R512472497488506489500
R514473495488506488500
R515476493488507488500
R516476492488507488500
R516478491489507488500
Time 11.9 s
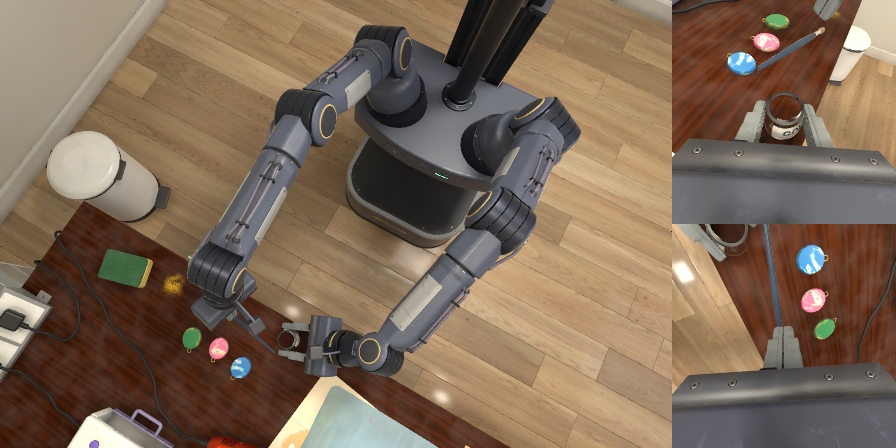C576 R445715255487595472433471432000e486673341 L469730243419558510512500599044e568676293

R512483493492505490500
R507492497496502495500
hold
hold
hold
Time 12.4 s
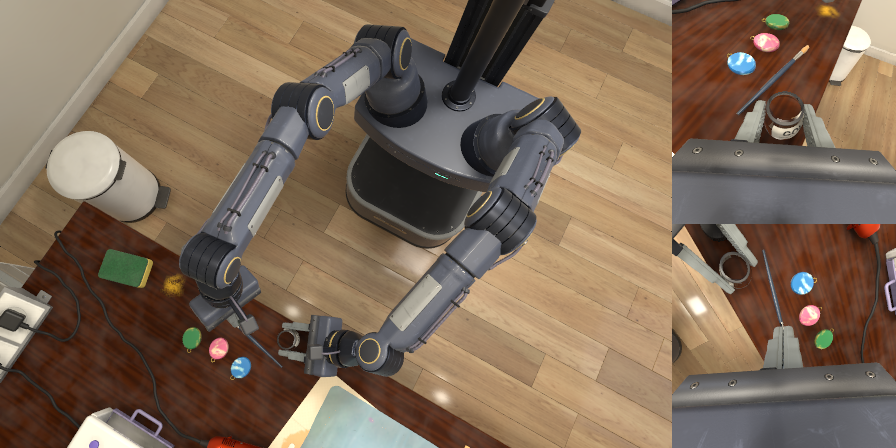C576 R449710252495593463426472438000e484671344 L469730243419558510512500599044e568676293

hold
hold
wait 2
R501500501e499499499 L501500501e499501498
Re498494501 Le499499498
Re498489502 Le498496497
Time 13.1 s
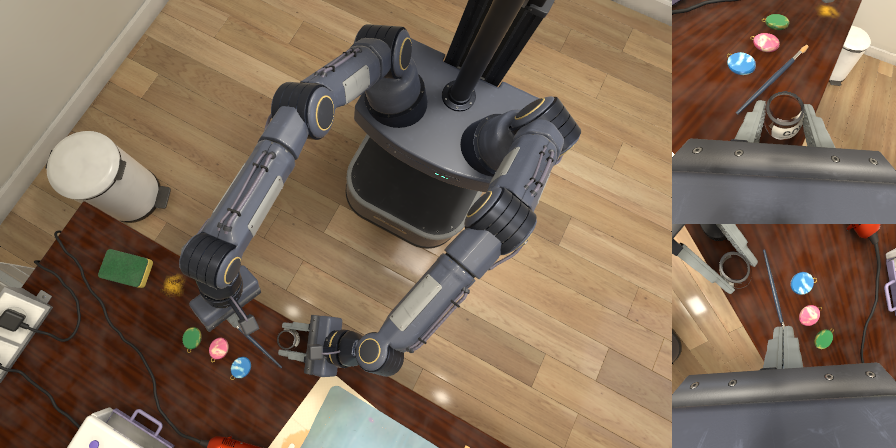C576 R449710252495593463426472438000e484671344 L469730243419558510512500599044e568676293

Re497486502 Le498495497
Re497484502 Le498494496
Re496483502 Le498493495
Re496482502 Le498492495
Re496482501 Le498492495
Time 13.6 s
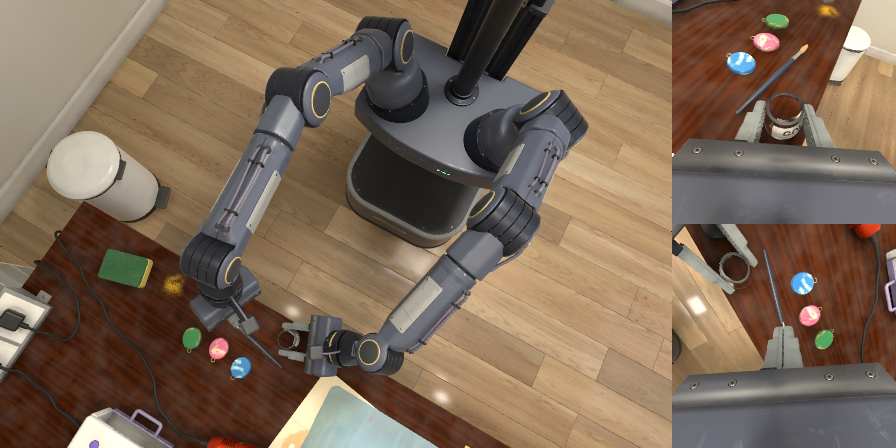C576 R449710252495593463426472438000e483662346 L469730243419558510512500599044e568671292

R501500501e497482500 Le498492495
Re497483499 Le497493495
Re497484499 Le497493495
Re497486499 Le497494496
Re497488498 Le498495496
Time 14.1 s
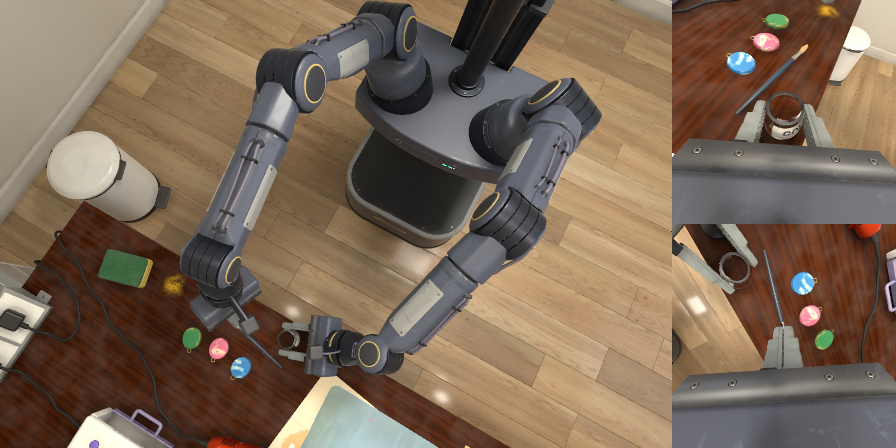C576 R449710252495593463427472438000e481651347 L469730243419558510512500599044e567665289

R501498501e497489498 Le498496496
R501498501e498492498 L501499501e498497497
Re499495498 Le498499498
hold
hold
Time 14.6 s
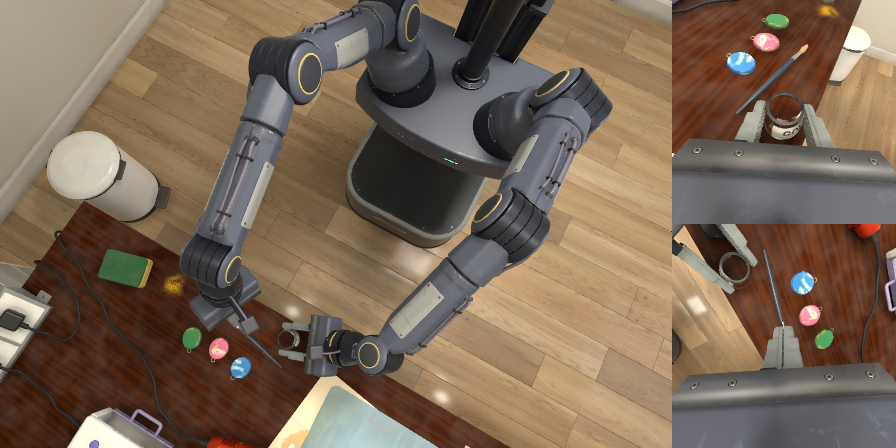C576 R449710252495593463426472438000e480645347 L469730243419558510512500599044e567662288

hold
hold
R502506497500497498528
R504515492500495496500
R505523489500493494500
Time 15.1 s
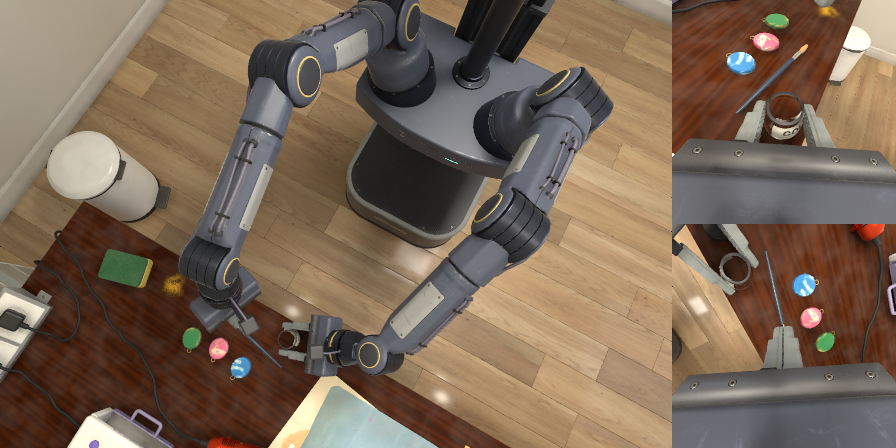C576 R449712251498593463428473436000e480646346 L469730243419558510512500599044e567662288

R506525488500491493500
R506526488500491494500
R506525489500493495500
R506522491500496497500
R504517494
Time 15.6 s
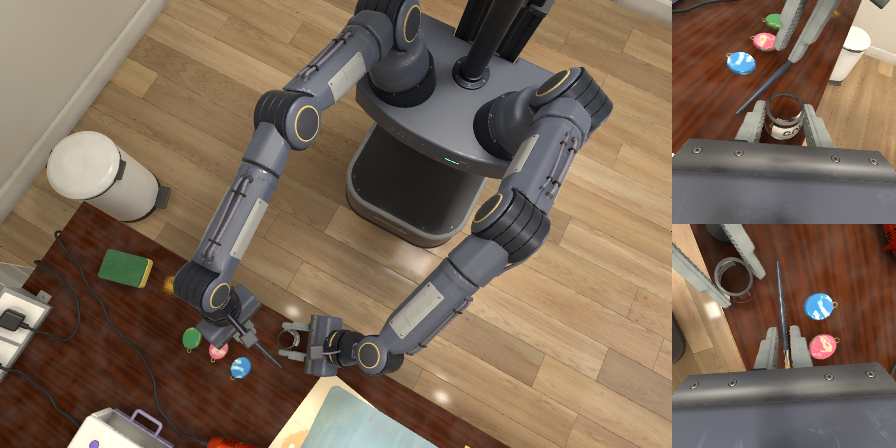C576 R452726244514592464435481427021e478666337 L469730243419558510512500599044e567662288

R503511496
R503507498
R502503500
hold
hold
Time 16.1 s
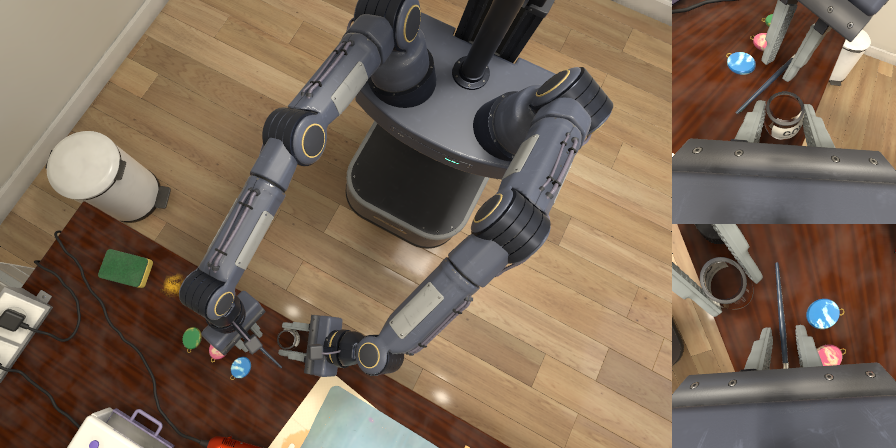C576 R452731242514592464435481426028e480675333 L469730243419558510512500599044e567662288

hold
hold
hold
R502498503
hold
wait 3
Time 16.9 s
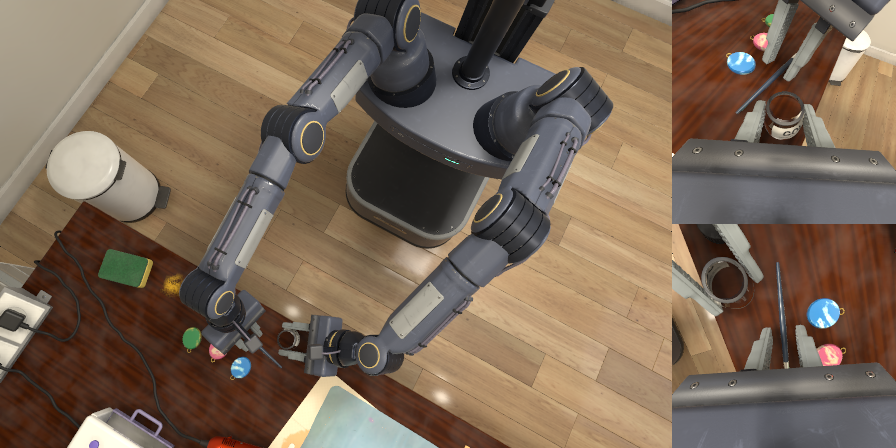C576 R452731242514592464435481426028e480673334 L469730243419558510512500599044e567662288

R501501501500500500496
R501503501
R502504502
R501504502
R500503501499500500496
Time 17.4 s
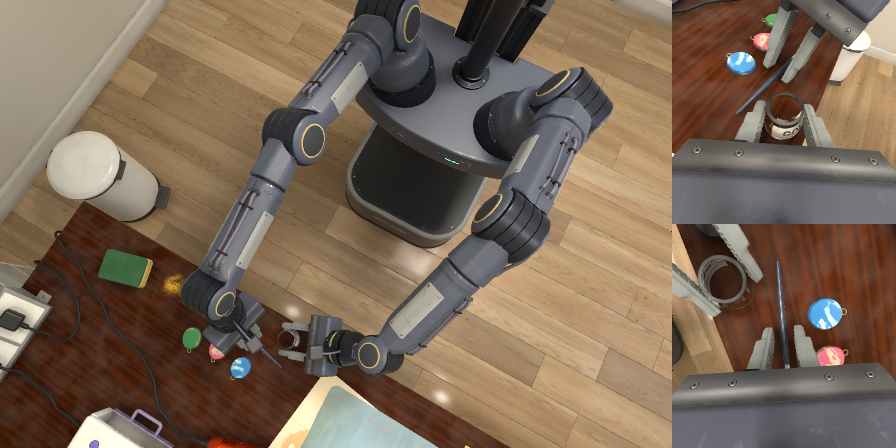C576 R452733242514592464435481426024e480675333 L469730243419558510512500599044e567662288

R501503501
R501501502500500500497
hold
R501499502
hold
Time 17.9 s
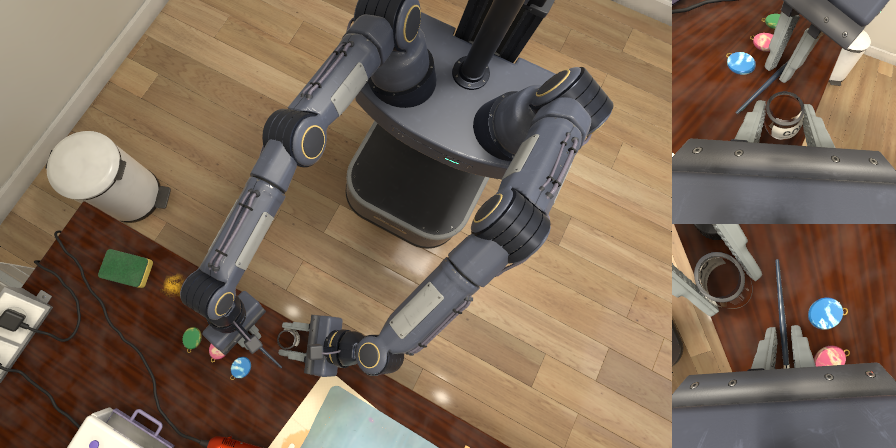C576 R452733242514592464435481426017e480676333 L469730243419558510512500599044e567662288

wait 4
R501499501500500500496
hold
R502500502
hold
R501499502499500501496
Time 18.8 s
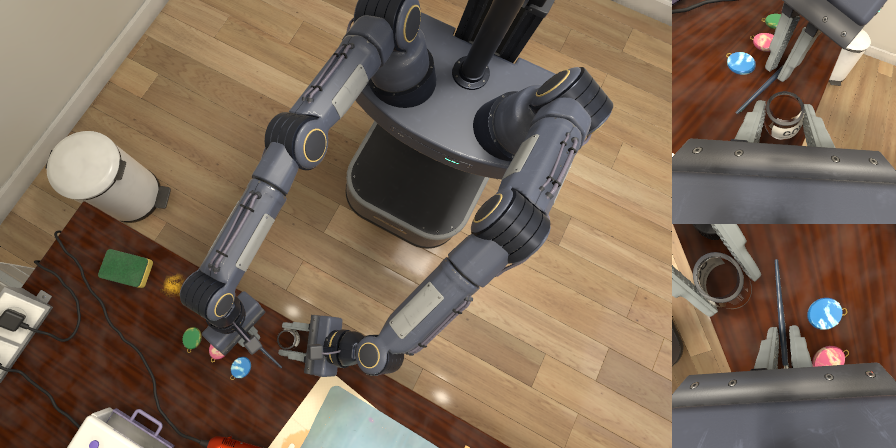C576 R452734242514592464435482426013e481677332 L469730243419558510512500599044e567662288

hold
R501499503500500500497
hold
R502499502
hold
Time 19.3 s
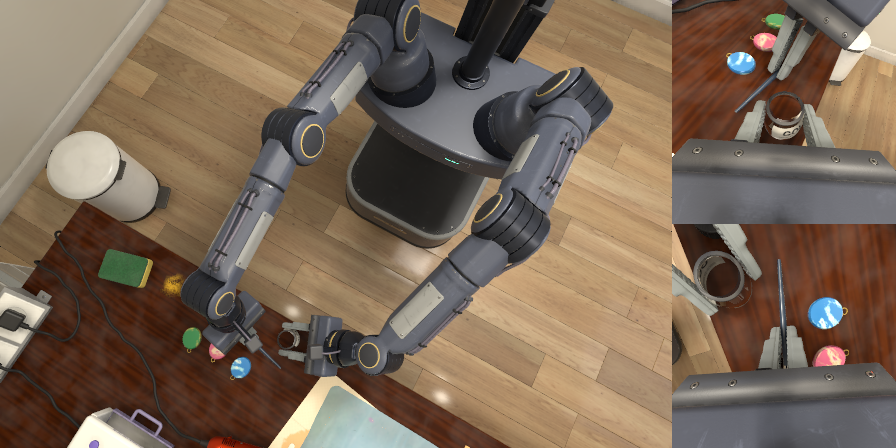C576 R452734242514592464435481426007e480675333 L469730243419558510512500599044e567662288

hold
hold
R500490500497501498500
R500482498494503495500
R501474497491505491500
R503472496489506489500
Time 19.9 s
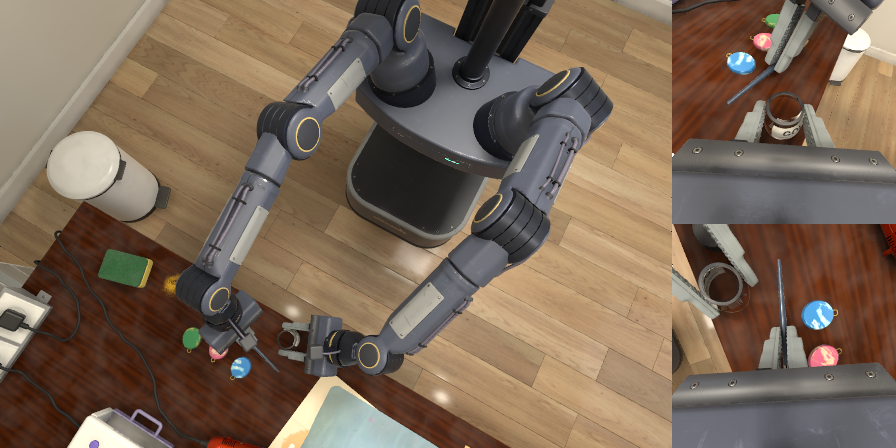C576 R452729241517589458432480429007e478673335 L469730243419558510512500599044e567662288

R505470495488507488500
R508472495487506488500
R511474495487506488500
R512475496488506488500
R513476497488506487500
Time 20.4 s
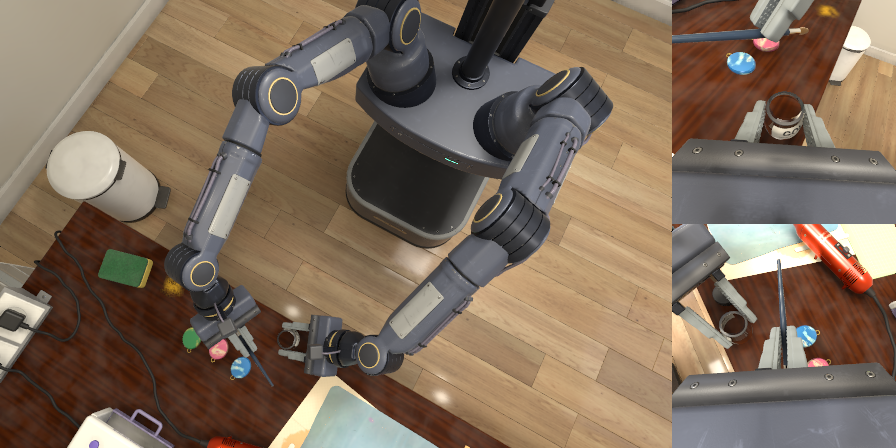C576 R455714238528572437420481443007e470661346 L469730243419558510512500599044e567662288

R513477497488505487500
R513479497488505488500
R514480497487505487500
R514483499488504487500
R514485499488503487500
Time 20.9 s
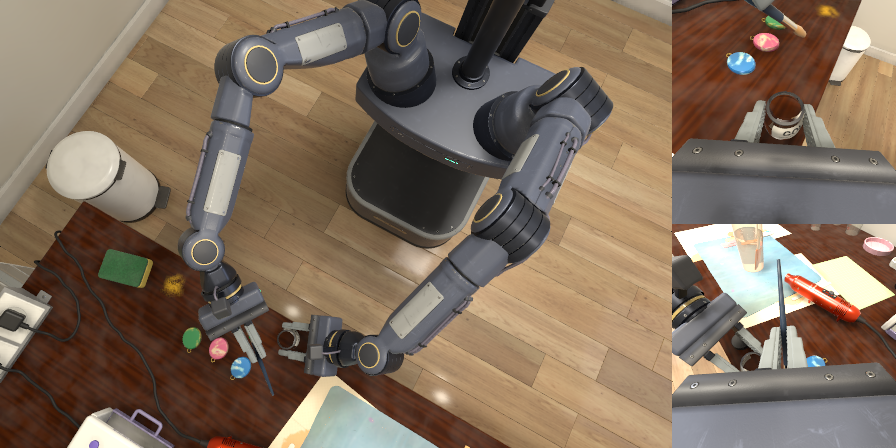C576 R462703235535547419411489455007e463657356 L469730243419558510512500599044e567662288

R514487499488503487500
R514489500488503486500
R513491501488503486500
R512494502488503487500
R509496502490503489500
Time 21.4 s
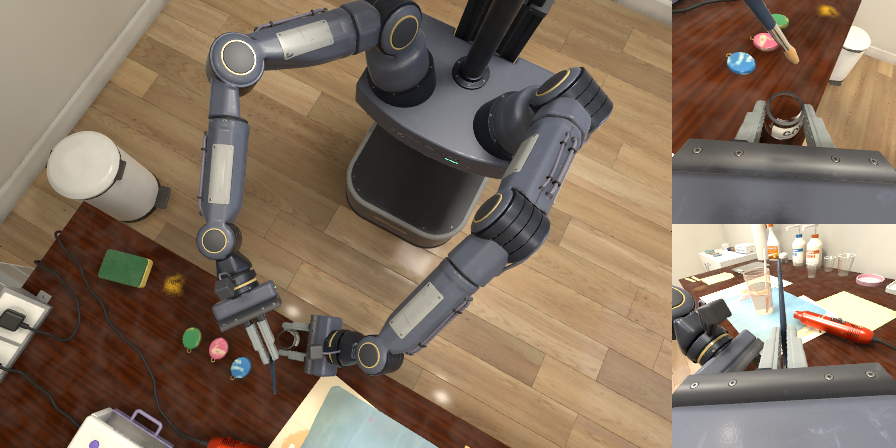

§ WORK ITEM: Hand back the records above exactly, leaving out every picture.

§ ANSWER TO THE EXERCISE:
R512472497488506489500
R514473495488506488500
R515476493488507488500
R516476492488507488500
R516478491489507488500
Time 11.9 s
C576 R445715255487595472433471432000e486673341 L469730243419558510512500599044e568676293

R512483493492505490500
R507492497496502495500
hold
hold
hold
Time 12.4 s
C576 R449710252495593463426472438000e484671344 L469730243419558510512500599044e568676293

hold
hold
wait 2
R501500501e499499499 L501500501e499501498
Re498494501 Le499499498
Re498489502 Le498496497
Time 13.1 s
C576 R449710252495593463426472438000e484671344 L469730243419558510512500599044e568676293

Re497486502 Le498495497
Re497484502 Le498494496
Re496483502 Le498493495
Re496482502 Le498492495
Re496482501 Le498492495
Time 13.6 s
C576 R449710252495593463426472438000e483662346 L469730243419558510512500599044e568671292

R501500501e497482500 Le498492495
Re497483499 Le497493495
Re497484499 Le497493495
Re497486499 Le497494496
Re497488498 Le498495496
Time 14.1 s
C576 R449710252495593463427472438000e481651347 L469730243419558510512500599044e567665289

R501498501e497489498 Le498496496
R501498501e498492498 L501499501e498497497
Re499495498 Le498499498
hold
hold
Time 14.6 s
C576 R449710252495593463426472438000e480645347 L469730243419558510512500599044e567662288

hold
hold
R502506497500497498528
R504515492500495496500
R505523489500493494500
Time 15.1 s
C576 R449712251498593463428473436000e480646346 L469730243419558510512500599044e567662288

R506525488500491493500
R506526488500491494500
R506525489500493495500
R506522491500496497500
R504517494
Time 15.6 s
C576 R452726244514592464435481427021e478666337 L469730243419558510512500599044e567662288

R503511496
R503507498
R502503500
hold
hold
Time 16.1 s
C576 R452731242514592464435481426028e480675333 L469730243419558510512500599044e567662288

hold
hold
hold
R502498503
hold
wait 3
Time 16.9 s
C576 R452731242514592464435481426028e480673334 L469730243419558510512500599044e567662288

R501501501500500500496
R501503501
R502504502
R501504502
R500503501499500500496
Time 17.4 s
C576 R452733242514592464435481426024e480675333 L469730243419558510512500599044e567662288

R501503501
R501501502500500500497
hold
R501499502
hold
Time 17.9 s
C576 R452733242514592464435481426017e480676333 L469730243419558510512500599044e567662288

wait 4
R501499501500500500496
hold
R502500502
hold
R501499502499500501496
Time 18.8 s
C576 R452734242514592464435482426013e481677332 L469730243419558510512500599044e567662288

hold
R501499503500500500497
hold
R502499502
hold
Time 19.3 s
C576 R452734242514592464435481426007e480675333 L469730243419558510512500599044e567662288

hold
hold
R500490500497501498500
R500482498494503495500
R501474497491505491500
R503472496489506489500
Time 19.9 s
C576 R452729241517589458432480429007e478673335 L469730243419558510512500599044e567662288

R505470495488507488500
R508472495487506488500
R511474495487506488500
R512475496488506488500
R513476497488506487500
Time 20.4 s
C576 R455714238528572437420481443007e470661346 L469730243419558510512500599044e567662288

R513477497488505487500
R513479497488505488500
R514480497487505487500
R514483499488504487500
R514485499488503487500
Time 20.9 s
C576 R462703235535547419411489455007e463657356 L469730243419558510512500599044e567662288

R514487499488503487500
R514489500488503486500
R513491501488503486500
R512494502488503487500
R509496502490503489500
Time 21.4 s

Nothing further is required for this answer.